The Corner

Winking at the GOP on Immigration

There will be much talk about immigration in the next few years, in part because the Republicans are perceived by some to have lost the Hispanic vote so comprehensively as a result of their alleged hostility to immigrants (something, amusingly, of which I am sometimes accused apropos of nothing, solely because I am a conservative), and partly because it is a pressing issue that both parties agree is in need of reform. Indeed, writing on the Atlantic, Derek Thompson argues that this is one area in which the GOP should modernize:

The growing Asian/Hispanic population is gnawing at the GOP’s percentages in key states like North Carolina, Florida, and Colorado. Emphasizing expanded legal immigration over punishment for illegal immigrants is one way to embrace an Hispanic population that’s quintupled in the last 50 years. Multiplying the number of student visas for engineers and foreign-born college students? That’s not just an easy play for innovation and growth. It’s also a clever wink to an eastern and southern Asian constituent that makes up a disproportionate share of those visas.

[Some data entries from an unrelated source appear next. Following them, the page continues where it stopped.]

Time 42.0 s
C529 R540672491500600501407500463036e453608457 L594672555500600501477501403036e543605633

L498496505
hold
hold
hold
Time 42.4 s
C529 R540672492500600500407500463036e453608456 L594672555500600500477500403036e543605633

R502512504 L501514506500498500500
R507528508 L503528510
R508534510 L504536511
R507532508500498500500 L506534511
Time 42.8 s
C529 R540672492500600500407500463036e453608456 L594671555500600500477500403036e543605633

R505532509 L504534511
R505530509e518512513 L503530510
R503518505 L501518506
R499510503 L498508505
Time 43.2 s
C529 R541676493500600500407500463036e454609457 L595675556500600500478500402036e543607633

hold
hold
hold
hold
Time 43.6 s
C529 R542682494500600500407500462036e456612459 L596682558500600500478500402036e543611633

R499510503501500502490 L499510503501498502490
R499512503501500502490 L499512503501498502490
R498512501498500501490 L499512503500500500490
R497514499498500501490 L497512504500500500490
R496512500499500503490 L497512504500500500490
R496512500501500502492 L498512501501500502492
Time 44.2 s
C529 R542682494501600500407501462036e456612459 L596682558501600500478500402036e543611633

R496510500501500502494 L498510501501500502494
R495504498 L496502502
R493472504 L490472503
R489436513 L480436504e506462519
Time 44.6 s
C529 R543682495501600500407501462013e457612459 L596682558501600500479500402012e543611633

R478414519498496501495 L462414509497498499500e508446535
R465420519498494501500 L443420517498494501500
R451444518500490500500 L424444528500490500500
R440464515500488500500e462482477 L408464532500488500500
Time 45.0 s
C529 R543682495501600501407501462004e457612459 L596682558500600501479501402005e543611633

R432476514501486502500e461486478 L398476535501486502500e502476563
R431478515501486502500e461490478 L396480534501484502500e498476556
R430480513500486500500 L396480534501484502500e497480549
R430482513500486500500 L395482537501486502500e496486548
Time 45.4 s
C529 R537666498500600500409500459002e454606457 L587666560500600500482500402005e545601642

In fact, the Republican House proposed such a “clever wink” in September, and the Democrats killed it. The bill would have abolished the Green Card Lottery and allocated its 55,000 visas to “graduates with master’s or doctoral degrees from American universities.” Zoe Lofgren, a Democratic Congresswoman from California explained that she opposed the measure because it had a “sinister purpose, to reduce legal immigrant levels.” This suggestion is flat-out bizarre. Firstly, the bill wouldn’t have “reduced” anything at all. Instead, it would have taken 55,000 randomly allotted immigrant visas and reserved them for high-skilled workers. (Only Congressional mathematics could see this as a “reduction.”) Secondly, there is nothing intrinisically good or bad — or “sinister” — about the current immigration level, nor any good reason that it should be preserved in aspic regardless of the economic condition. To pretend otherwise is to fetishize immigration for its own sake.

In my experience, Americans are pretty friendly to immigration per se. But they especially like the idea that it is based on some form of merit or standard, and they are generally unaware that up to 90 percent of immigrants arrive here out of either pot luck, refugee status, or family connections. As Steve Case, the co-founder of AOL has argued, “since the early 1980s, entrepreneurs founding new startups created around 40 million American jobs, accounting for all of the country’s net job growth during that period,” and immigrants – high-skilled immigrants, that is — form a disproportionate number of of these entrepreneurs. Fair enough. In our current economy, then, it would seem a no-brainer to substitute one set of recipients for another? Thompson describes this as an “easy play for innovation and growth.” 

But apparently it’s not that easy a play. “Republicans are only willing to increase legal immigration for immigrants they want by eliminating legal immigration for immigrants they don’t want,” said Representative Luis Gutierrez of Illinois. Yes? Is not every country allowed — nay, duty bound — to do precisely this? Especially if “innovation and growth” are at stake? Is this not why nations have borders? What Luis Gutierrez means is that the Democratic party has a vested electoral interest in keeping a flow of low-skilled immigrants into the country — unemployment numbers be damned — and that it is not going to give that up lightly. Instead, it’s much easier just to pretend that Republicans are “obstructionist” or — easier — “racist.” It should be a Republican priority of the next four years to push back on this pernicious but effective myth.